Erinnern Sie sich an etwas besonders Schönes im Urlaub?

Michael R.:

Naja einkaufen, zu Veranstaltungen gehen, ins Museum.

Michael K.:

Mit der Rheinbahn fahren,

eine Rundfahrt mit dem Bus machen.

Einen Weihnachtsmarkt besuchen.

Eisenbahn fahren.

Einfach mal abschalten.

 

In Venedig, das war richtig schön.

Weil man das schon oft auf Fotos gesehen hatte.

Und dann war ich da selbst!


Gibt es etwas, was im Urlaub schwierig für Sie ist?

Michael R.:

Da erinnere ich mich an den Urlaub auf Corfu.

Da wollte ich was kaufen in einem Geschäft.

Aber der Verkäufer hat nur englisch gesprochen.

Dann hab ich einfach das Geld auf den Tisch gelegt.

Michael K.:

Manchmal gibt es Herausforderungen im Urlaub.

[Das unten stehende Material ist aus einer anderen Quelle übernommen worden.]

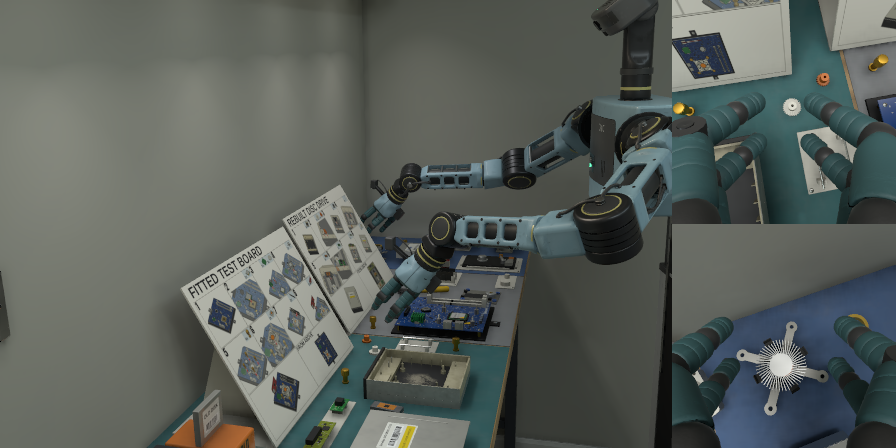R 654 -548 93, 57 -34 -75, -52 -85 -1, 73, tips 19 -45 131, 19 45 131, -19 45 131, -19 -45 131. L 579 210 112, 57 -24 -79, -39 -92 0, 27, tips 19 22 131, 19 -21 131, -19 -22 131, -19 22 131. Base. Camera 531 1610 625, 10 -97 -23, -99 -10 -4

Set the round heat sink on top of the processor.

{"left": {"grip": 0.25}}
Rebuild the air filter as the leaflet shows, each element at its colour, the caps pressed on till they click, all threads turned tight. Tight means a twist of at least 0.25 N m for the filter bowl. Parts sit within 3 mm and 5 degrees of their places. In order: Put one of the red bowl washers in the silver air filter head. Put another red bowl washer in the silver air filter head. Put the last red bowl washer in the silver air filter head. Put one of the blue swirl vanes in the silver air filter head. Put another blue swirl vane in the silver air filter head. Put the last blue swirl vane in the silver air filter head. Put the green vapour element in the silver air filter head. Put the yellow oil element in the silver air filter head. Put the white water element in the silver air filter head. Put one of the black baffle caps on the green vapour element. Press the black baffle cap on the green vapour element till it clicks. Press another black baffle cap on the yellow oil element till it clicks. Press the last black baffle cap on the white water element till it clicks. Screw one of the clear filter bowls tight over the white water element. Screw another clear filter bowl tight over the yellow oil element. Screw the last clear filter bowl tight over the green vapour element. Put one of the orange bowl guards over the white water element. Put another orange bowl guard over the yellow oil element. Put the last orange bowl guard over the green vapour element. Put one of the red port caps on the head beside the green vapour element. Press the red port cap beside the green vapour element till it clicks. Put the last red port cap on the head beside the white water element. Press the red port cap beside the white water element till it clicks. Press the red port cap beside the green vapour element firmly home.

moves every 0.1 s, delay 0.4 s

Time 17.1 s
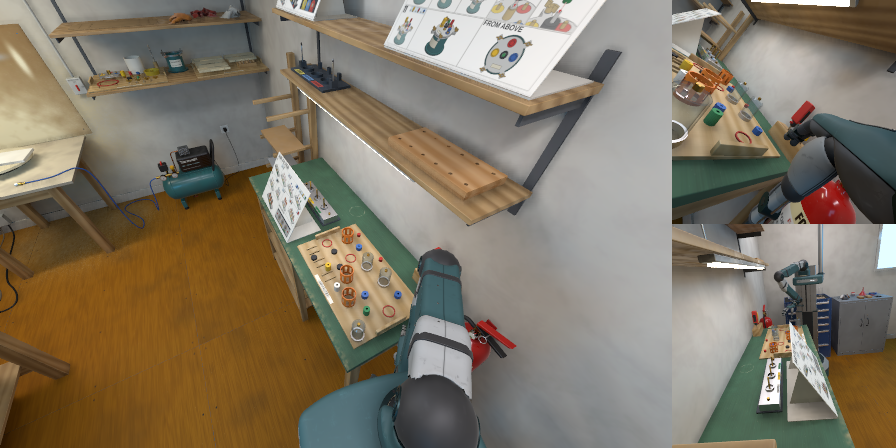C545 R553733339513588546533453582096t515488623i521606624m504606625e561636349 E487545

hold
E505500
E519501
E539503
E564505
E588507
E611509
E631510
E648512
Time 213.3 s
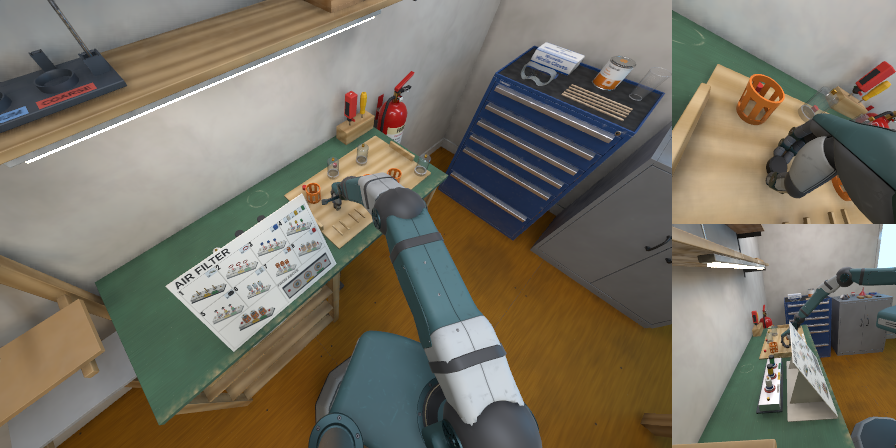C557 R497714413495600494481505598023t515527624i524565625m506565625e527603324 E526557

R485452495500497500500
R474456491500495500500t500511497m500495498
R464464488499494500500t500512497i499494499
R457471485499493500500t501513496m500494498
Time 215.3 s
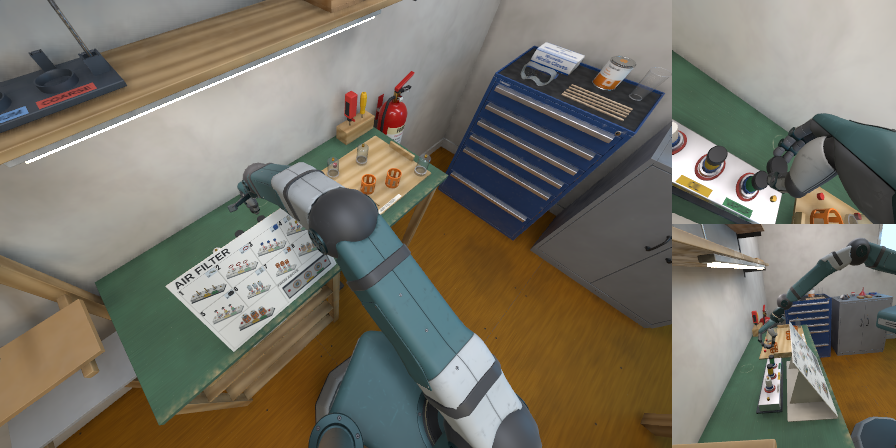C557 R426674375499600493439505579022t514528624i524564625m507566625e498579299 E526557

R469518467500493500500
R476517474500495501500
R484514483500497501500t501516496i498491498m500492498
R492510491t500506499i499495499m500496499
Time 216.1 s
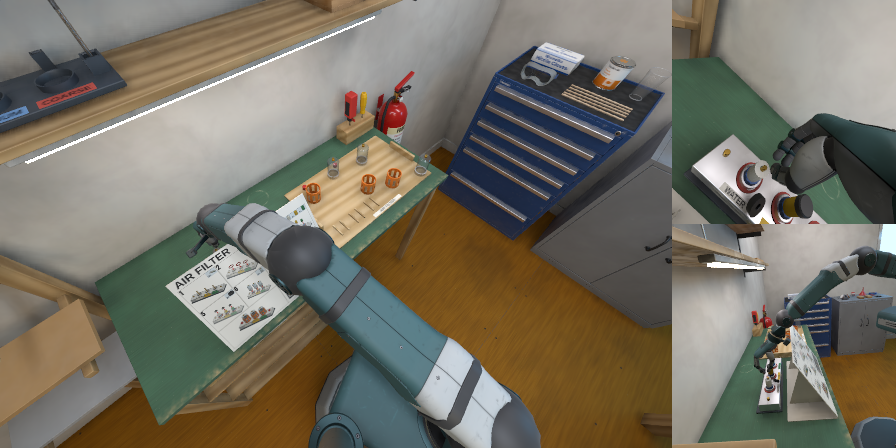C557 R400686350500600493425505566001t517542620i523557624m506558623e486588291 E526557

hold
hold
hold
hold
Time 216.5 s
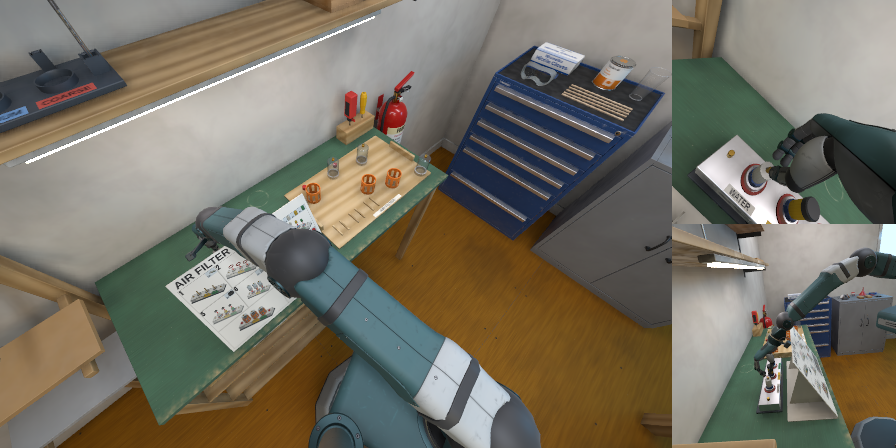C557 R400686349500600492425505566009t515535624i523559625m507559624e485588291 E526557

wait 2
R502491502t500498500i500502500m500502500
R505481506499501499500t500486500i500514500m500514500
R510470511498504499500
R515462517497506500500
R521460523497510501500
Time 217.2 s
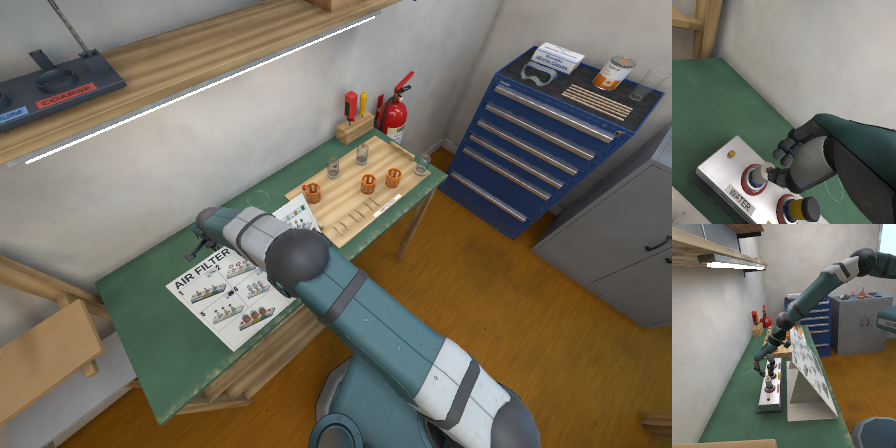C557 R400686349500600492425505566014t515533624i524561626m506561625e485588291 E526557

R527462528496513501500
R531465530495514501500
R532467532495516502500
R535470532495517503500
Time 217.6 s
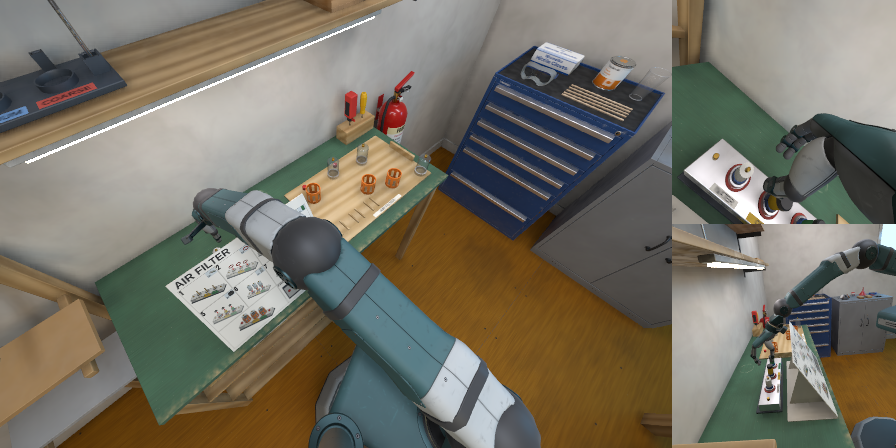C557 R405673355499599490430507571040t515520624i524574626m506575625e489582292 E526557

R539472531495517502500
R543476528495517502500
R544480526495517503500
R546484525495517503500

Wenn ich im Hotel was ausfüllen muss.

Das ist eine Überwindung.

Aber man muss sich auch mal was trauen.


Achten Sie im Urlaub darauf, ob es etwas in Leichter Sprache gibt?*

Michael R.:

Nein, auf Leichte Sprache nicht.

Aber auf Barrierefreiheit schon.

Da achte ich sehr drauf.

Zum Beispiel ob jemand mit dem Rollstuhl rein kommt.

Das fällt mir schon auf.

Michael K.:

Eigentlich nicht.

Könnte man aber ja mal.


Vielen herzlichen Dank für das Gespräch!

*Anmerkungen zu den Antworten auf diese Frage:

Es ist spannend zu sehen, dass die beiden Männer, die Mitglied einer Prüfgruppe für Leichte Sprache sind, d.h. dieses Sprachkonzept sehr gut kennen, im Urlaub dennoch nicht darauf achten. Ich schließe daraus, dass wir als Tourismusbranche noch viel mehr in Vorleistung gehen müssen – erst wenn Angebote in Leichter Sprache tatsächlich vorhanden sind, lohnt es sich für die Nutzer von Leichter Sprache danach zu fragen.

Die Anmerkung zur Barrierefreiheit – dass Herr R. darauf achtet, ob ein Rollstuhlfahrer rein kommt – rührt sicherlich daher, dass die Reisen, die Herr R. unternimmt, für Menschen mit Behinderung ausgeschrieben sind und dann eben nicht nur Leichte-Sprache-Nutzer unter sich verreisen, sondern auch Menschen mit anderen Beeinträchtigungen. Bemerkenswert ist, dass die Bedürfnisse dieser Menschen ja vollkommen unterschiedlich sind – und dennoch wird gemeinsam verreist. Könnten wir also nicht alle auch mit Menschen mit Behinderung verreisen, wenn wir gegenseitig Rücksicht aufeinander nehmen würden??